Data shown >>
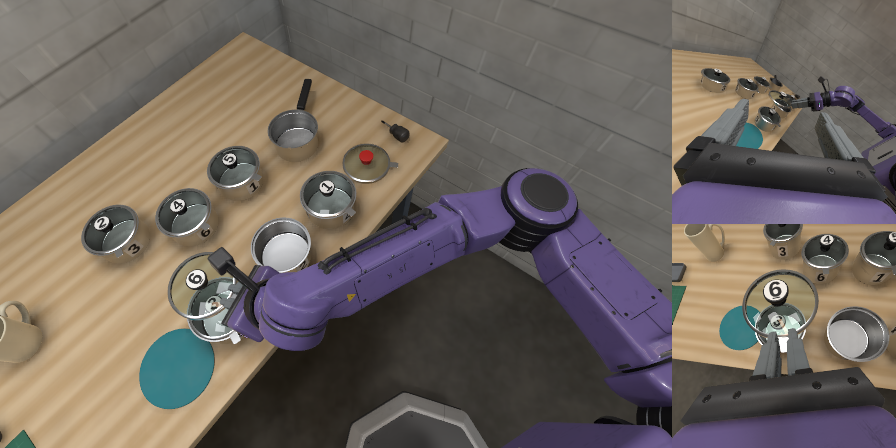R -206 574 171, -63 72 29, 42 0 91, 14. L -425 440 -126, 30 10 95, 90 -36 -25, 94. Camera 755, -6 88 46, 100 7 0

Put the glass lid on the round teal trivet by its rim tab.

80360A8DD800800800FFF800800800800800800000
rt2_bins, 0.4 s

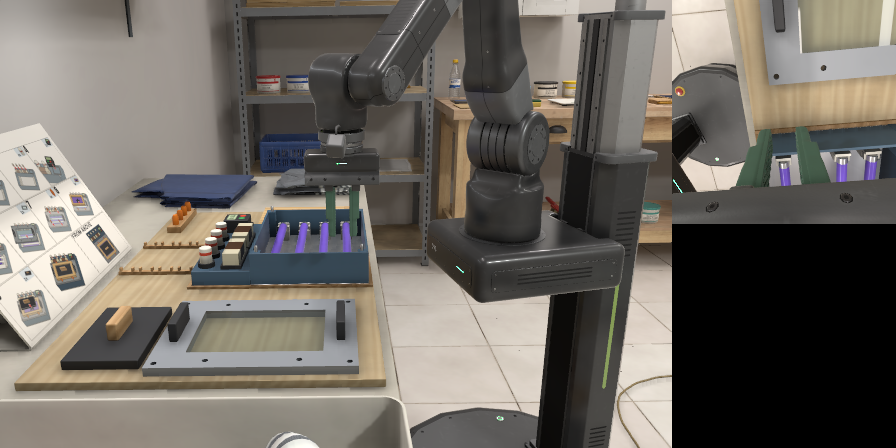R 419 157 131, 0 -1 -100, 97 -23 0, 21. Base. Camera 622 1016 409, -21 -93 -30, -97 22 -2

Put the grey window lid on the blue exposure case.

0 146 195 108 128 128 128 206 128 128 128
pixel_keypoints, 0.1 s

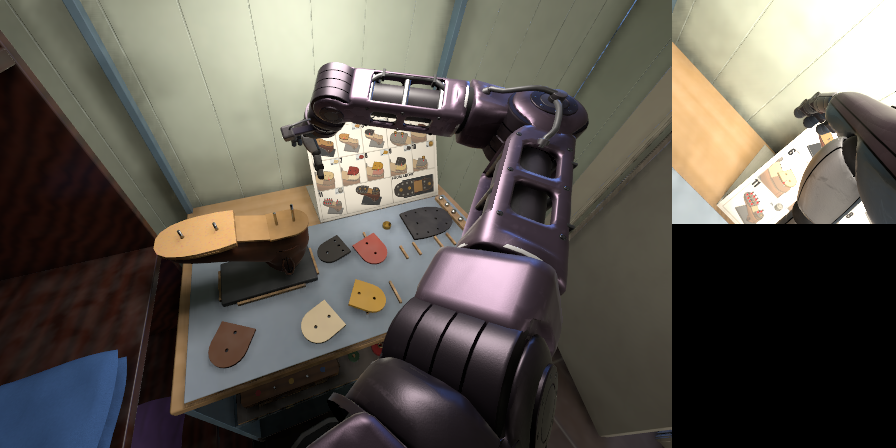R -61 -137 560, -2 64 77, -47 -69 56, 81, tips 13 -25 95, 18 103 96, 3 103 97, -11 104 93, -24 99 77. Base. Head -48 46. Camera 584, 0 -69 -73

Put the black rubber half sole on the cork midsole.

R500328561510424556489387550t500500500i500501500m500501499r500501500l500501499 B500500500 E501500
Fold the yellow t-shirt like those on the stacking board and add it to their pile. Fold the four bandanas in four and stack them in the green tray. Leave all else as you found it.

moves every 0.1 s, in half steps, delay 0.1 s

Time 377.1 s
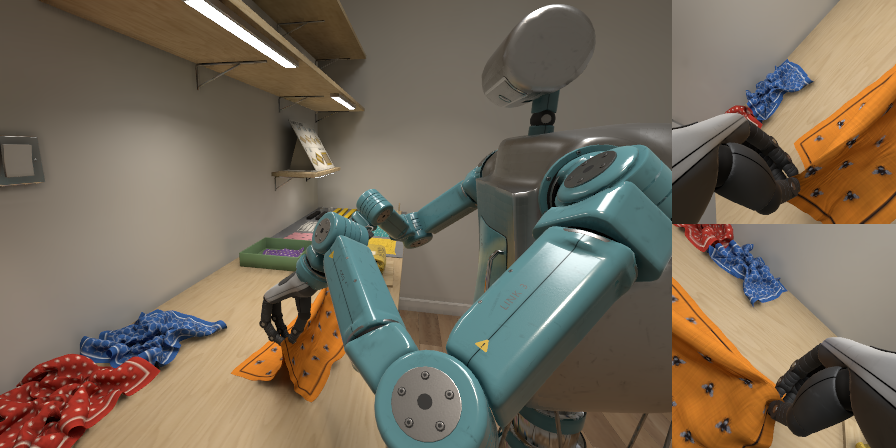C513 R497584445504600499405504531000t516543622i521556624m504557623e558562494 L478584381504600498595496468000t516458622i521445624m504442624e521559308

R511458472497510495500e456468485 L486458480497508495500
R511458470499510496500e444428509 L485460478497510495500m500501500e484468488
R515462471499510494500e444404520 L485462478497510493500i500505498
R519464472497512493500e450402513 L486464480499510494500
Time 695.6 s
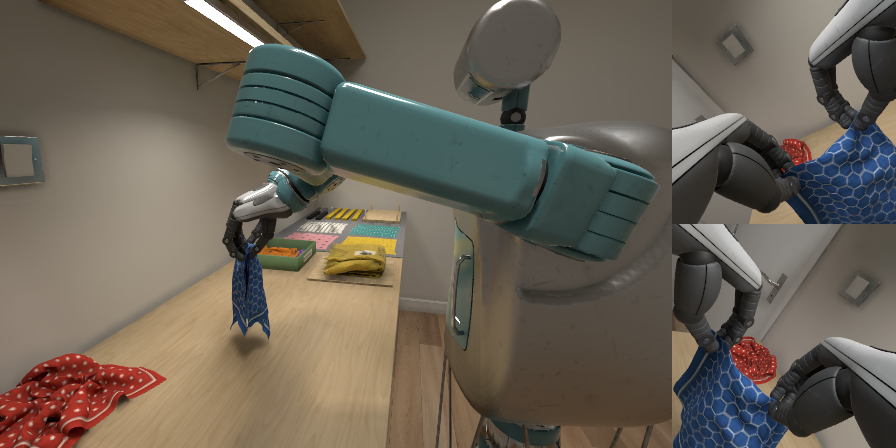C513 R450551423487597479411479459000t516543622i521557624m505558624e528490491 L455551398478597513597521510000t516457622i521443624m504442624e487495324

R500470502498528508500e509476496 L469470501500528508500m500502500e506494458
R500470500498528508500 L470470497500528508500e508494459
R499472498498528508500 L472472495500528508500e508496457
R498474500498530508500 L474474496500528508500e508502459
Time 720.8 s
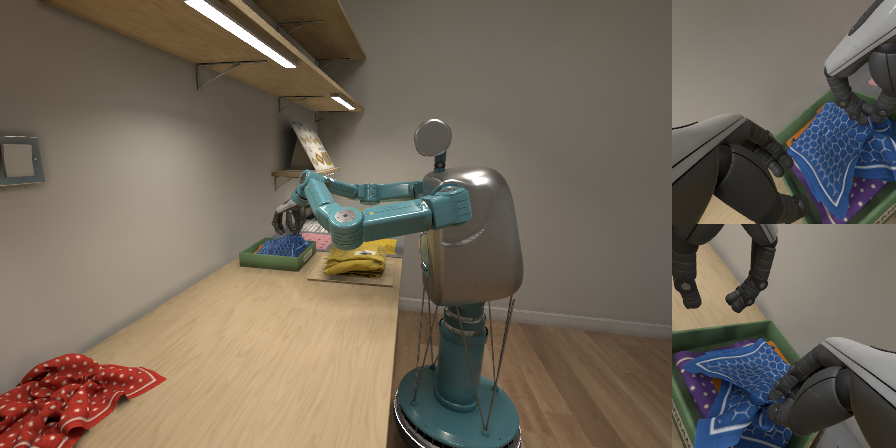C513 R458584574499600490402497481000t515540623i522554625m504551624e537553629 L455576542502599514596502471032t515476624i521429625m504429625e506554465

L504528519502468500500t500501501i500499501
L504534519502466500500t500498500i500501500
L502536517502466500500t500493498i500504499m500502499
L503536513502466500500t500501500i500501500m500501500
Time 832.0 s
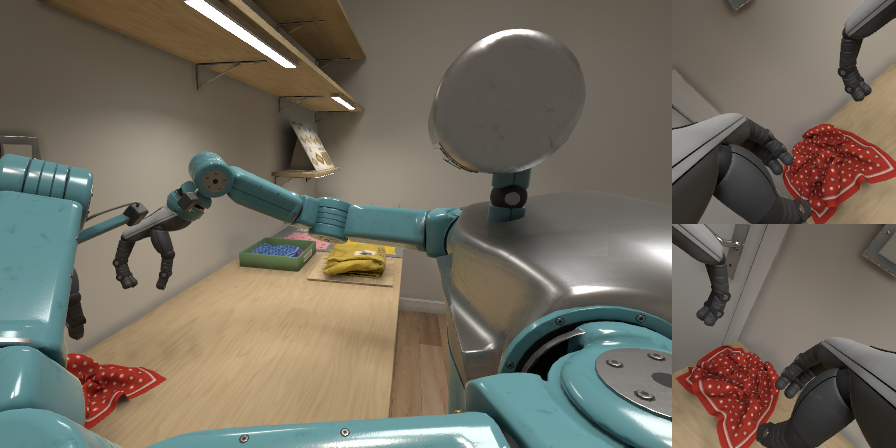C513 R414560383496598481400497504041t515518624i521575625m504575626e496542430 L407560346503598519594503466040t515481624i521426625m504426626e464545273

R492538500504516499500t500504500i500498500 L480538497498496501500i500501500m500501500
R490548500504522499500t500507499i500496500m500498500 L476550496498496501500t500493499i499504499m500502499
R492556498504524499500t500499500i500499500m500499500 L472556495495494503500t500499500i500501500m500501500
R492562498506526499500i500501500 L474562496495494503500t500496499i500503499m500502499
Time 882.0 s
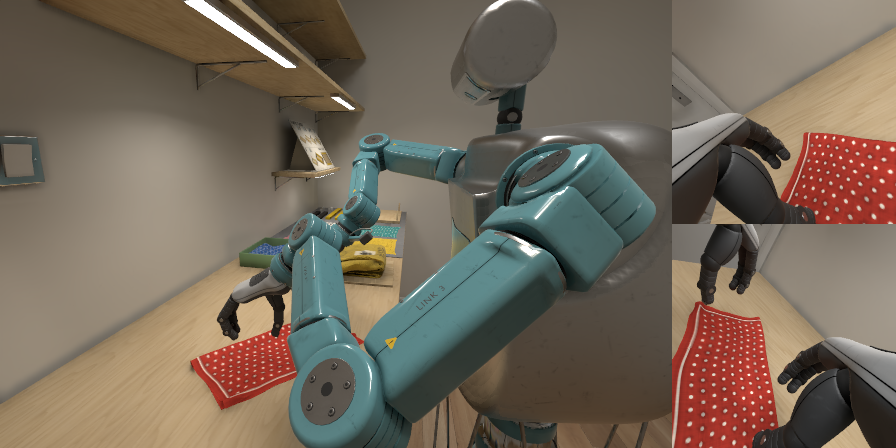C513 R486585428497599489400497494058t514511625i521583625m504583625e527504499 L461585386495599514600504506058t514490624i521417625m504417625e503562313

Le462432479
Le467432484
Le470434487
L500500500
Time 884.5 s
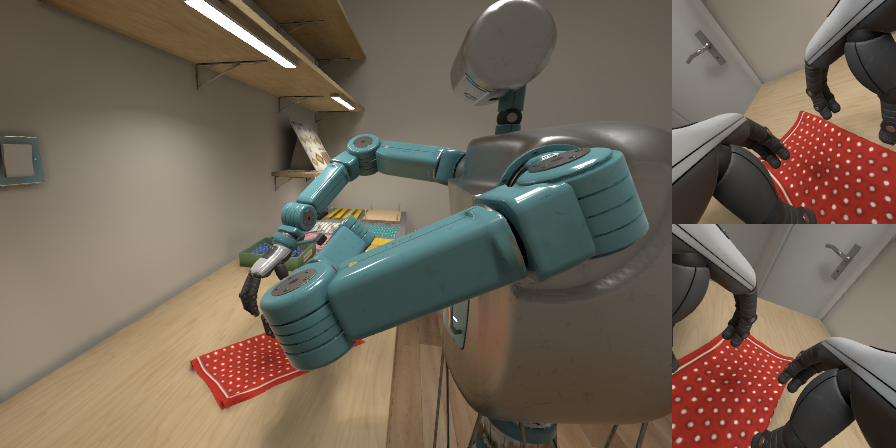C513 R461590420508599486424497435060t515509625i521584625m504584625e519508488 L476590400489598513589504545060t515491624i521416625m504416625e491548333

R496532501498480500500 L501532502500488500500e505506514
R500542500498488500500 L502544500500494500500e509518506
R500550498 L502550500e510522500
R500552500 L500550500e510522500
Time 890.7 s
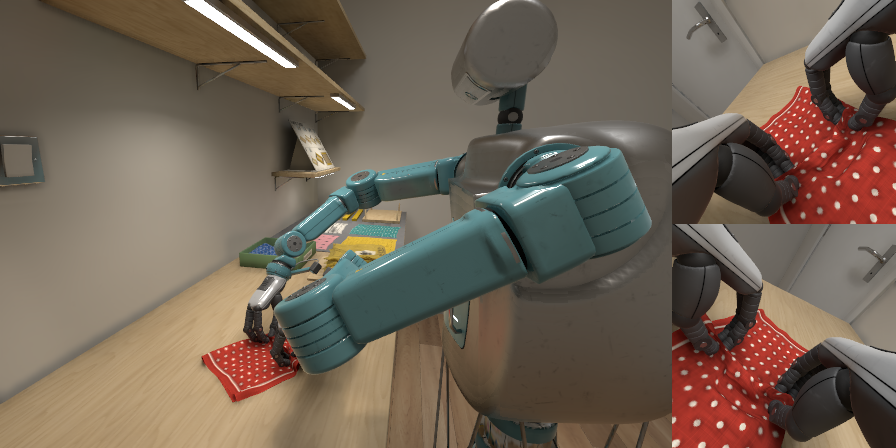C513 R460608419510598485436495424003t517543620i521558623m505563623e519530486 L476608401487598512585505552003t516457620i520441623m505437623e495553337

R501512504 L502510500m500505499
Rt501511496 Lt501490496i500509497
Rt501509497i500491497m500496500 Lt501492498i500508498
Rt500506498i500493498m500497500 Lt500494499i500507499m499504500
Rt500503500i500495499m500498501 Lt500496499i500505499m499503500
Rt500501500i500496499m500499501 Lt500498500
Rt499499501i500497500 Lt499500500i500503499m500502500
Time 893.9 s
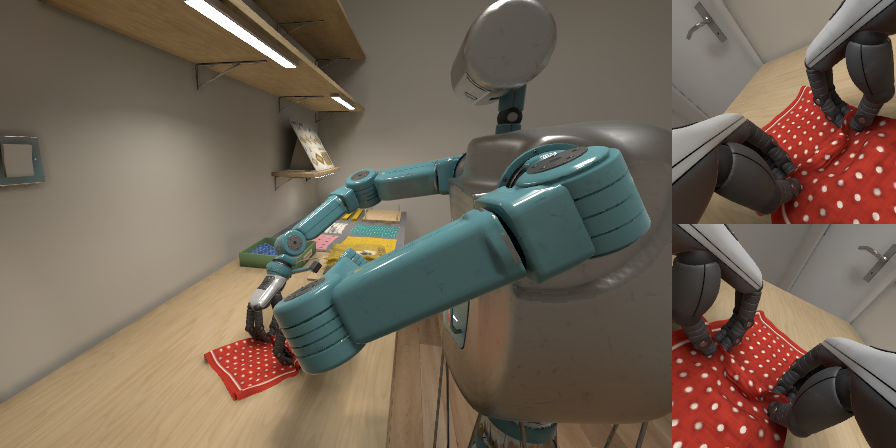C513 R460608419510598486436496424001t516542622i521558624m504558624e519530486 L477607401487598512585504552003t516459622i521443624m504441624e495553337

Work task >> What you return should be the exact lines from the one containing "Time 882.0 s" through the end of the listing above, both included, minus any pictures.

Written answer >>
Time 882.0 s
C513 R486585428497599489400497494058t514511625i521583625m504583625e527504499 L461585386495599514600504506058t514490624i521417625m504417625e503562313

Le462432479
Le467432484
Le470434487
L500500500
Time 884.5 s
C513 R461590420508599486424497435060t515509625i521584625m504584625e519508488 L476590400489598513589504545060t515491624i521416625m504416625e491548333

R496532501498480500500 L501532502500488500500e505506514
R500542500498488500500 L502544500500494500500e509518506
R500550498 L502550500e510522500
R500552500 L500550500e510522500
Time 890.7 s
C513 R460608419510598485436495424003t517543620i521558623m505563623e519530486 L476608401487598512585505552003t516457620i520441623m505437623e495553337

R501512504 L502510500m500505499
Rt501511496 Lt501490496i500509497
Rt501509497i500491497m500496500 Lt501492498i500508498
Rt500506498i500493498m500497500 Lt500494499i500507499m499504500
Rt500503500i500495499m500498501 Lt500496499i500505499m499503500
Rt500501500i500496499m500499501 Lt500498500
Rt499499501i500497500 Lt499500500i500503499m500502500
Time 893.9 s
C513 R460608419510598486436496424001t516542622i521558624m504558624e519530486 L477607401487598512585504552003t516459622i521443624m504441624e495553337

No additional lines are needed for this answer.